Oristano,\u00A0Mostra della Vernaccia 1936. Fonte Archivio L'Unione Sarda
Oristano,\u00A0Mostra della Vernaccia 1936. Fonte Archivio L'Unione Sarda
Oristano, Mostra della Vernaccia 1936. Fonte Archivio L'Unione Sarda

IL DISCIPLINARE. Le norme che prescrivono criteri e requisiti da rispettare per ottenere vini con denominazione di origine controllata Vernaccia di Oristano sono stati fissati nel disciplinare di produzione approvato con Decreto del Presidente della Repubblica l’11 agosto 1971. Le zone di produzione sono individuate nella Bassa valle del Tirso e sono : Siamaggiore, Zeddiani, Baratili San Pietro, Nurachi, Riola Sardo, Oristano (con le frazioni Nuraxinieddu, Massama, Donigala Fenugheddu, Silì), Santa Giusta, Palmas Arborea, Cabras (frazione Solanas), Simaxis (con la frazione S. Vero Congius), Solarussa, Ollastra, Zerfaliu, Tramatza, Milis, San Vero Milis, Narbolia. Dei circa 2000 ettari coltivati negli anni ‘90 oggi si contano circa 250-300 ettari. La base ampelografica impone una vinificazione al 100 per cento di Vernaccia, con rese di uva per ettaro di massimo 80 quintali per le varie tipologie previste: Vernaccia di Oristano, superiore, riserva e infine liquoroso. Per quanto riguarda le caratteristiche analitiche e organolettiche il disciplinare spiega: «Il vino Vernaccia doc si presenta di colore giallo dorato ambrato, profumo delicato, alcolico con sfumature di fior di mandorla, sapore fine, sottile, caldo, con leggero e gradevole retrogusto di mandorle amare». Naturalmente siamo alla sintesi più magra, se solo si pensa alle molteplici e variegate componenti sensoriali e organolettiche di cui è ricco questo vino.

COME NASCE. La vinificazione del Vernaccia di Oristano ha del magico. Si forma in botti scolme così da favorire l’ingresso di ossigeno e la formazione di particolari lieviti che permettono un affinamento “biologico”. «Al termine della fermentazione alcolica i lieviti definiti “flor” appartenenti alla specie Saccharomyces cerevisiae sono capaci di risalire sulla superficie del vino in presenza di concentrazioni alcoliche proibitive per altri leviti, per formare un velo o biofilm più o meno spesso ed esteso», fa sapere l’associazione Ecomuseo. «Il metabolismo dei lieviti “flor” riveste particolare interesse di studio perché è il responsabile della produzione di composti chimici responsabili della frazione aromatica».

LE CANTINE. Nel sito ufficiale dell’Ecomuseo si parla di «sette cantine che oggi producono il vino Vernaccia di Oristano»: l’azienda vitivinicola Contini di Cabras; la Cantina sociale della Vernaccia, Donigala Fenughedu; Silvio Carta, Zeddiani; Famiglia Orro di Davide Orro a Tramatza; azienda vitivinicola Fratelli Serra a Zeddiani; azienda vitivinicola Stefano Pippia, Baratili San Pietro; azienda vitivinicola S’Anatzu, Baratili San Pietro.

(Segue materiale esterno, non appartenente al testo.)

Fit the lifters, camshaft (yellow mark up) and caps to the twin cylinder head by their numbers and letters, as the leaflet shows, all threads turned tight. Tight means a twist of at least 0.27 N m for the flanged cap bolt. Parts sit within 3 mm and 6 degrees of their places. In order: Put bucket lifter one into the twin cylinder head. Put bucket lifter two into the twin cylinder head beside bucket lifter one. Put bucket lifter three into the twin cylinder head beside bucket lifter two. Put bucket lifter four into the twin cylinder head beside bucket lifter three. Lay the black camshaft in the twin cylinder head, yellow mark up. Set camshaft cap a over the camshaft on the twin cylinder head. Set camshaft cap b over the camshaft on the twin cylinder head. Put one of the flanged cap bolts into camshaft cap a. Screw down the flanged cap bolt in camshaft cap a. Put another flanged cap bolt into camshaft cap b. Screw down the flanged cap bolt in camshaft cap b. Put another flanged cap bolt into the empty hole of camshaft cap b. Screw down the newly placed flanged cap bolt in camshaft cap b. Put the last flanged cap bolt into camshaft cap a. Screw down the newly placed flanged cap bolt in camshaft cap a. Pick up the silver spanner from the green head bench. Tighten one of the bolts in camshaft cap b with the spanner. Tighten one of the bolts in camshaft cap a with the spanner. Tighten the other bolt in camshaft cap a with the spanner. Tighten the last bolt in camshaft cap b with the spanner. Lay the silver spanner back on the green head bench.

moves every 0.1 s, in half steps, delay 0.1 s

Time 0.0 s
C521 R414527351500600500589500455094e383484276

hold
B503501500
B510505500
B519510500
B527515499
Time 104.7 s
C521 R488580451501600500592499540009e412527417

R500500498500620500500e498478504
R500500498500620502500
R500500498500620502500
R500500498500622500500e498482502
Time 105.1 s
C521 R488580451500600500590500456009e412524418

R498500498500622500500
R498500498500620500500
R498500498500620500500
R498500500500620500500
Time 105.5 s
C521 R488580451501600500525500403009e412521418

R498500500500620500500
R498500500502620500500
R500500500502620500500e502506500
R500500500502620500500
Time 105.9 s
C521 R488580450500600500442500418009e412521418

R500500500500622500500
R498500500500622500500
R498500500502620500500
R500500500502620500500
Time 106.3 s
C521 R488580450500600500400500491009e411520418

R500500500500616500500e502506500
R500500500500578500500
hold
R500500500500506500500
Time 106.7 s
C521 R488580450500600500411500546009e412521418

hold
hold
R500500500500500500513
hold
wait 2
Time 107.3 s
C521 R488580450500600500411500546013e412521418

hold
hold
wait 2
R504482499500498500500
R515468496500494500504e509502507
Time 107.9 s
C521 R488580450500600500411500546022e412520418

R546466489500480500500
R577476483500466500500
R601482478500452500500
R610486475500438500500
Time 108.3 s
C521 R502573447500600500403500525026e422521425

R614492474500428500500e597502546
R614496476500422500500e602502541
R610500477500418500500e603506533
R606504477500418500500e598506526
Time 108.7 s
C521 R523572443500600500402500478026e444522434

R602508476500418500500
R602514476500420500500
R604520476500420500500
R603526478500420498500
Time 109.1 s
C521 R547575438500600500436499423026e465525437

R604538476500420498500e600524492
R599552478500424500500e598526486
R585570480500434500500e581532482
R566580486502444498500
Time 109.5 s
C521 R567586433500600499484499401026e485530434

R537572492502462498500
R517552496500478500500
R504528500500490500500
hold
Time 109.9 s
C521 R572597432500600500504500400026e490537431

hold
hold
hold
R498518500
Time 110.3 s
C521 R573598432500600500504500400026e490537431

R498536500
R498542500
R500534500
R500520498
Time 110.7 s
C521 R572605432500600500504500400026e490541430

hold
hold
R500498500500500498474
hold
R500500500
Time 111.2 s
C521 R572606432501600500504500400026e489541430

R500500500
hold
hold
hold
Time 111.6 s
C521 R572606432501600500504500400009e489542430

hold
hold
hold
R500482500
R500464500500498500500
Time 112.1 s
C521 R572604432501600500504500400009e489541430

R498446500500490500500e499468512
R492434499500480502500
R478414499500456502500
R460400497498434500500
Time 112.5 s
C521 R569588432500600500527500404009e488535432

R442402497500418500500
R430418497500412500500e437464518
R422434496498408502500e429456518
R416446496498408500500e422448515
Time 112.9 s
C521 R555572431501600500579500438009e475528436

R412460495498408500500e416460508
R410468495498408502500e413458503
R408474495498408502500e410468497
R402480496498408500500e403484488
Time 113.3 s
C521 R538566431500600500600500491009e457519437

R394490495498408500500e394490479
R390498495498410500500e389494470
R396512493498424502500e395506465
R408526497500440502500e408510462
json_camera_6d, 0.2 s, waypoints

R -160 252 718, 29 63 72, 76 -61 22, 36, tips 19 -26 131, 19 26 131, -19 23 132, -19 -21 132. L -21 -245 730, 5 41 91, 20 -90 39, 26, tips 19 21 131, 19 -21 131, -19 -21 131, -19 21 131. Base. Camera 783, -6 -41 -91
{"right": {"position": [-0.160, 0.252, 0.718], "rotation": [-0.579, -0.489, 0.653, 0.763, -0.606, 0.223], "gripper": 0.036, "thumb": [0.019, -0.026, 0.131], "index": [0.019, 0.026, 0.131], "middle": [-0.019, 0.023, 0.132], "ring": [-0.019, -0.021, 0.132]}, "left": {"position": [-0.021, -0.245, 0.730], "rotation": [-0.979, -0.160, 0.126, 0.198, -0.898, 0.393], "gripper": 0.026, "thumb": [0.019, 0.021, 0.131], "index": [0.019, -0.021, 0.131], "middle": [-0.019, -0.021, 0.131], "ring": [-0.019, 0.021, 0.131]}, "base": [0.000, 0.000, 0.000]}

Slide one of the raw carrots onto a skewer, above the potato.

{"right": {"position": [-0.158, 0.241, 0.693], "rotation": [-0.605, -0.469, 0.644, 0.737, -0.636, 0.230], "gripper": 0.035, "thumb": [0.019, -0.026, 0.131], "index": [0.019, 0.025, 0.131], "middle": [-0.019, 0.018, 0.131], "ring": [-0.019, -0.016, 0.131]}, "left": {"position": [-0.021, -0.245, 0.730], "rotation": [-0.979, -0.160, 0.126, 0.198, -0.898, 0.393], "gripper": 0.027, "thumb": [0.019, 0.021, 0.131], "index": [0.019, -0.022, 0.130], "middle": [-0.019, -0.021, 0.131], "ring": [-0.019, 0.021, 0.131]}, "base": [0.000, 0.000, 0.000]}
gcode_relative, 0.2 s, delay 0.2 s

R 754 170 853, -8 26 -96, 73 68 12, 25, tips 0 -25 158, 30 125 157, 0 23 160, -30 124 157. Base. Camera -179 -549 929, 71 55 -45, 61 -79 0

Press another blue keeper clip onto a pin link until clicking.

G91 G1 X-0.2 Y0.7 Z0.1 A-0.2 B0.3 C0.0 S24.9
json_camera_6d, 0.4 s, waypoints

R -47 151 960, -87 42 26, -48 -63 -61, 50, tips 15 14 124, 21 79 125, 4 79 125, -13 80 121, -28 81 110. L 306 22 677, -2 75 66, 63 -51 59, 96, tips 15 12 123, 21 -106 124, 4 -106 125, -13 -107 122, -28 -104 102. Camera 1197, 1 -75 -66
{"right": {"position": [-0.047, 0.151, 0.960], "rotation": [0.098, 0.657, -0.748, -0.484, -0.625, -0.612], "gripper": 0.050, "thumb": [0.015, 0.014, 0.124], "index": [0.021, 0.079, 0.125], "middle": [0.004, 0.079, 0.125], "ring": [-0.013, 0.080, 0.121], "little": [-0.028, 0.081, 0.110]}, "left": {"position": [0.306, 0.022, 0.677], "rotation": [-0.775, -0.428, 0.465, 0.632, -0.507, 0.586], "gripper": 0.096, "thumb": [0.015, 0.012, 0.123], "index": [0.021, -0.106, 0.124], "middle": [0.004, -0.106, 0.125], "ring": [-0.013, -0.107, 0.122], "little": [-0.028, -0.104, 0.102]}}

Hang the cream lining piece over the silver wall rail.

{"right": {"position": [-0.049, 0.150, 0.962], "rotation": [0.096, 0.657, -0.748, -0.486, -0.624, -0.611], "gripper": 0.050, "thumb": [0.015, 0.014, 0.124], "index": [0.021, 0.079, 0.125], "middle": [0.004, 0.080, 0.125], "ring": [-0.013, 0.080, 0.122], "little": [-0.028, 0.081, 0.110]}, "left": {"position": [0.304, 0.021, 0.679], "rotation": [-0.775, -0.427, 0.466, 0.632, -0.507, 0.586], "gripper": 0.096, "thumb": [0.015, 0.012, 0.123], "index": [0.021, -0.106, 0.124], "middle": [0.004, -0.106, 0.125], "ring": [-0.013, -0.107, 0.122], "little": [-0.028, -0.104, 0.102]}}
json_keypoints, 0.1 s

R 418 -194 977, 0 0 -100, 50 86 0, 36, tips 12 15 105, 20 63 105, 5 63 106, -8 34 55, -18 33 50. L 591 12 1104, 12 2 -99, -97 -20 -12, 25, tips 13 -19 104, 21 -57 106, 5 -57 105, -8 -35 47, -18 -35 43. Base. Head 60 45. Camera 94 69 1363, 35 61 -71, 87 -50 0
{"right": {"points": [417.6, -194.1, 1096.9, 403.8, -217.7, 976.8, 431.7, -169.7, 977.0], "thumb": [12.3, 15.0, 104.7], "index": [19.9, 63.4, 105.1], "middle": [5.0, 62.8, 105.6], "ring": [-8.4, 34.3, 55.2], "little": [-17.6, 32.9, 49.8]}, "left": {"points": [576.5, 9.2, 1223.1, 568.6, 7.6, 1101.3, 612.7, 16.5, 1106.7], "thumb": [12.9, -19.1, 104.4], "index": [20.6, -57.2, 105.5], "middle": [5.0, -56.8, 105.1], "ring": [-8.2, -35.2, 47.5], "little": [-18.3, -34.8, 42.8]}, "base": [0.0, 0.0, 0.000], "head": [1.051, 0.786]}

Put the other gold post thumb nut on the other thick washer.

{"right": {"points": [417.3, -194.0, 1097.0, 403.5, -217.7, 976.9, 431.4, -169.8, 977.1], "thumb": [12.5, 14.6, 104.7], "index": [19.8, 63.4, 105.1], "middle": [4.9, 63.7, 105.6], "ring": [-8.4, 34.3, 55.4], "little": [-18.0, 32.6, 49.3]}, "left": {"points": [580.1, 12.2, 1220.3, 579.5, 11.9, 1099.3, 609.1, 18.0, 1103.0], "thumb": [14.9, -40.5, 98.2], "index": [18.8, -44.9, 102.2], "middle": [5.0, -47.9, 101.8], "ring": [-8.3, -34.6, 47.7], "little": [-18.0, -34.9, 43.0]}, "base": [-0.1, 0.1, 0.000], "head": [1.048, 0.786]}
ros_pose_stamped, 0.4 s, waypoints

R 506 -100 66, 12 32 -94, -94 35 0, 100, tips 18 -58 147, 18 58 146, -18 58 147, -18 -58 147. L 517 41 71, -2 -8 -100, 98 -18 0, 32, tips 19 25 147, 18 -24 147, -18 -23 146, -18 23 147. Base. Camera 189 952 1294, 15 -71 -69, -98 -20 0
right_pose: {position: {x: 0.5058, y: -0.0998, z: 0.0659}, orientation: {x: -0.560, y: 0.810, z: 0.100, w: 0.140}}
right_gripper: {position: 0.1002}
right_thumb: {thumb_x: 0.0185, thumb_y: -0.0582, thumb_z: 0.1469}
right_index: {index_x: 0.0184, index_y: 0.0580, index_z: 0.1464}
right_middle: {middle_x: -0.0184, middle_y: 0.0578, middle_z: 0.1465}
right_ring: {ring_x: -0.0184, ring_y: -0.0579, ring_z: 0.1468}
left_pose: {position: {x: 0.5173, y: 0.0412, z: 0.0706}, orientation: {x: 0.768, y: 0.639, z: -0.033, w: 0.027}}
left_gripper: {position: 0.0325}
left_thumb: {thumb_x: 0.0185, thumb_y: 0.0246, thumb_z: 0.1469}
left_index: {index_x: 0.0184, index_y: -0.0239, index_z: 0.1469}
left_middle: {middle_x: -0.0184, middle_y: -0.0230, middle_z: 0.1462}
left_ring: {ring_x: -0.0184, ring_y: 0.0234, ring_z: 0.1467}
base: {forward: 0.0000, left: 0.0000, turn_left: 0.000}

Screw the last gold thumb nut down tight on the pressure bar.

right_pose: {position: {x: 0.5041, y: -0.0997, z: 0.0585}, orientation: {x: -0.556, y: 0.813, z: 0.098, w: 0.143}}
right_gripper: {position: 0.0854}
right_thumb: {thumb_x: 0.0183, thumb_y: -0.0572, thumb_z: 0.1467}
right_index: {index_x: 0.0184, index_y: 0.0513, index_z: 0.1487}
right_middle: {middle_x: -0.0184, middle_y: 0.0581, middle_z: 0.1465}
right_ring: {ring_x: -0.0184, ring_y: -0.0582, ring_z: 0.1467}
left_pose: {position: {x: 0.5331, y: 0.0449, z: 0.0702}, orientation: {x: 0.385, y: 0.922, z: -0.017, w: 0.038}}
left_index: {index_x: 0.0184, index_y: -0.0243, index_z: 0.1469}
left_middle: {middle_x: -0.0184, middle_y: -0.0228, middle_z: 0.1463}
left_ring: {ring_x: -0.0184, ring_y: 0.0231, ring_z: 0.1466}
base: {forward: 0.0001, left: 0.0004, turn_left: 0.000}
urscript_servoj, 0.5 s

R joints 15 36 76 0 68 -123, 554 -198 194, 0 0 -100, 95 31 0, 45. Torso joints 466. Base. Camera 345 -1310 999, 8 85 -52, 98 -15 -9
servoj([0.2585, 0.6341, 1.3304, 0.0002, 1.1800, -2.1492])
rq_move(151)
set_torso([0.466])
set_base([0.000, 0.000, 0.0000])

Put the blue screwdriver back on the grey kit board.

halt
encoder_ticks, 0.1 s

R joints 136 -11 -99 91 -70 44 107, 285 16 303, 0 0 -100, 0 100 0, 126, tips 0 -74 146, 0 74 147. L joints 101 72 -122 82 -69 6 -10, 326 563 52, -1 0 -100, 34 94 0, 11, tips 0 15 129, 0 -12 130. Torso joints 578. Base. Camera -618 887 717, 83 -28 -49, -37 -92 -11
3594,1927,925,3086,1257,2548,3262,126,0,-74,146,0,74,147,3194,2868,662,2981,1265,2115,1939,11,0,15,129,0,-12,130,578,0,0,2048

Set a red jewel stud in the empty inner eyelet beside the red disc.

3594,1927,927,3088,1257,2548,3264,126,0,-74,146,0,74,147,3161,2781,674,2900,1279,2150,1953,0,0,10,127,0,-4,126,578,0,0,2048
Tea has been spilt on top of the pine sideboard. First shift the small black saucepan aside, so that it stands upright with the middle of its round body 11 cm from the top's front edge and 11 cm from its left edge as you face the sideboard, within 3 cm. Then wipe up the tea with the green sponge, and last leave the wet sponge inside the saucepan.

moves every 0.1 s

Tre le cantine storiche: Francesco Atzori Vitivinicola nata nel 1912 e dal 2000 inserita nell’azienda Contini; Produttori riuniti di Baratili, azienda nata nel 1950 oggi non più in attività; e Josto Puddu, azienda nata nel 1962 chiusa nel 2012. Quarto Moro di Arborea e Silattari di Bosa sono le due “Cantine amiche”.